Comment by atonse
1 day ago
No, but let me be more specific.
For example, when I search for flights, there might be situational things (like, "can you please find me a flight that has at least a 2 hour layover at <X> airport because last time i had a hard time finding the new terminal" etc.
Or an agent that will actually even READ that information from the airport website to see notices like "expect long delays in the next 3 months as we renovate Terminal 3"
Right?
The agent could have this information, and then actually look at the flight arrival/departure times and actually filter them through.
Other things like, "I can do a tuesday if cheaper, or, look through my calendar to see if i have any important meetings that day and then decide if i can pick that day to save $400"
These are all things that synthesize multiple pieces of data to ultimately arrive at something as simple as a date filter.

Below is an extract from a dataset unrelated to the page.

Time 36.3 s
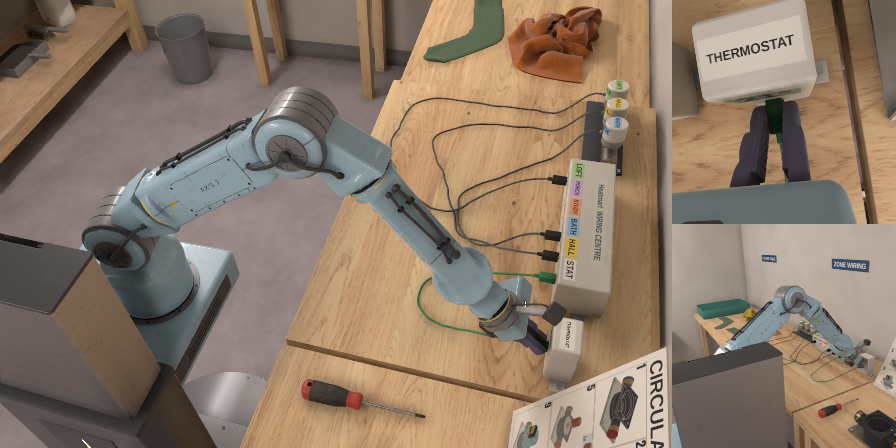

that kind of synthesis is where current search interfaces fall short. the pieces exist in isolation like flight data, personal calendars, and airport notices, but nothing ties them together in a way that's actually useful. an agent using MCP could help connect those dots if the APIs are deep enough and the UX avoids feeling like a black box. the real challenge might not be the tech but getting providers to share enough useful data and trust whatever sits between them and the user.
So, Yahoo! Pipes, but with magic and wishful thinking
Also RAG. Pipes just consumed APIs, IIRC. SOAP at that.
But definitely web mashups all over again.